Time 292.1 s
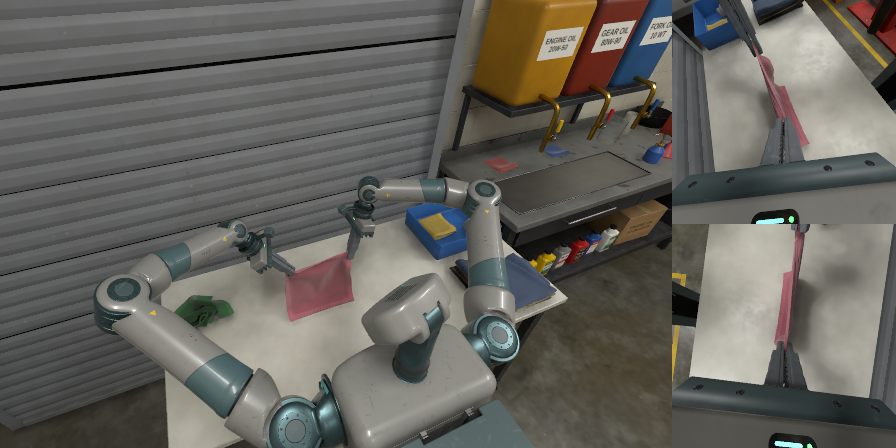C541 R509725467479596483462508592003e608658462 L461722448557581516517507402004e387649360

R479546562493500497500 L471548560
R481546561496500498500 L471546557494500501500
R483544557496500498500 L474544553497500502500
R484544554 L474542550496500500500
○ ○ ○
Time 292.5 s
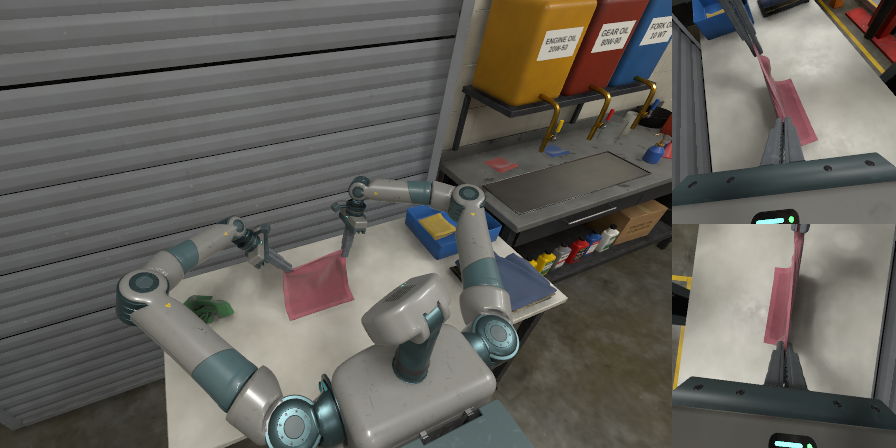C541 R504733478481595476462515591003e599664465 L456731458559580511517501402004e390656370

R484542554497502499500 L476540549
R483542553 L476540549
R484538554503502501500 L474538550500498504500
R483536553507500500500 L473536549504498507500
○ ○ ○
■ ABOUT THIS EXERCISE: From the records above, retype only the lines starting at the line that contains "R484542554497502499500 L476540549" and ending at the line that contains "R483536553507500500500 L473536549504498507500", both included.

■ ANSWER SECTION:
R484542554497502499500 L476540549
R483542553 L476540549
R484538554503502501500 L474538550500498504500
R483536553507500500500 L473536549504498507500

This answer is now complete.